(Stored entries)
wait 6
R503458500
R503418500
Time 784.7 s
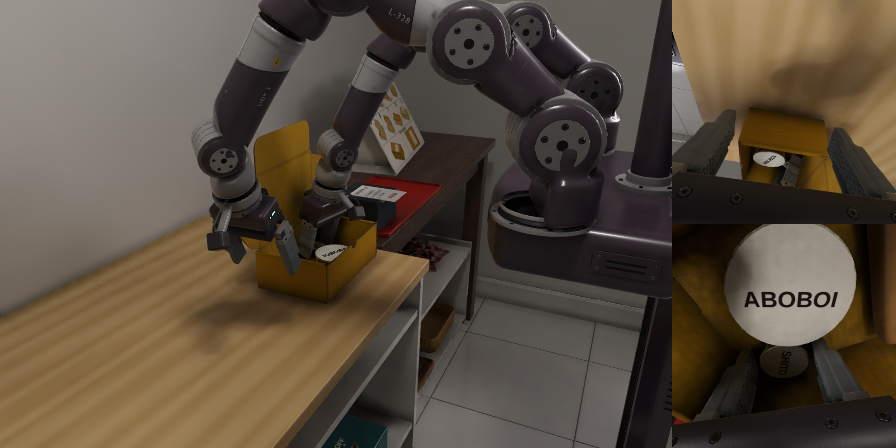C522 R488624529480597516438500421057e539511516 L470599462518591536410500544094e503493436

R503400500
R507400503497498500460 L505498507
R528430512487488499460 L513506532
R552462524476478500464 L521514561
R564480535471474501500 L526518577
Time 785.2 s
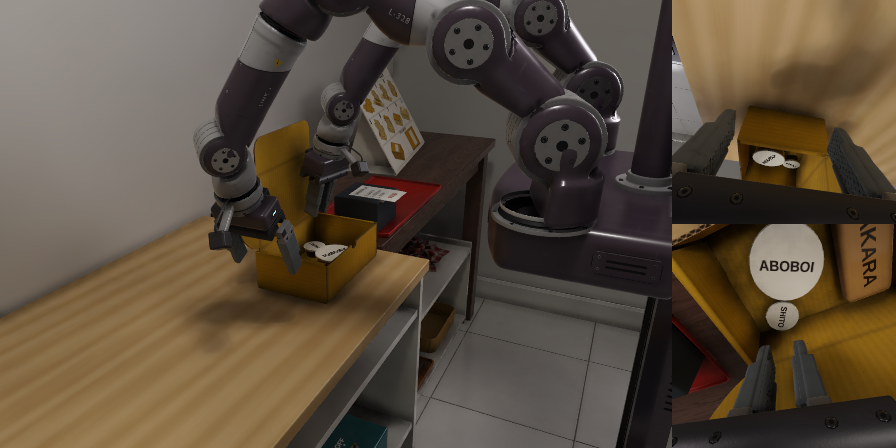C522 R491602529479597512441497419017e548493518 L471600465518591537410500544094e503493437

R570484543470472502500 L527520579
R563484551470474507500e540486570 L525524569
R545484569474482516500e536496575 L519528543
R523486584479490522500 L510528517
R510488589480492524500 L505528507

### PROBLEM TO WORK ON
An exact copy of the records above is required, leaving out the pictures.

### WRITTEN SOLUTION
wait 6
R503458500
R503418500
Time 784.7 s
C522 R488624529480597516438500421057e539511516 L470599462518591536410500544094e503493436

R503400500
R507400503497498500460 L505498507
R528430512487488499460 L513506532
R552462524476478500464 L521514561
R564480535471474501500 L526518577
Time 785.2 s
C522 R491602529479597512441497419017e548493518 L471600465518591537410500544094e503493437

R570484543470472502500 L527520579
R563484551470474507500e540486570 L525524569
R545484569474482516500e536496575 L519528543
R523486584479490522500 L510528517
R510488589480492524500 L505528507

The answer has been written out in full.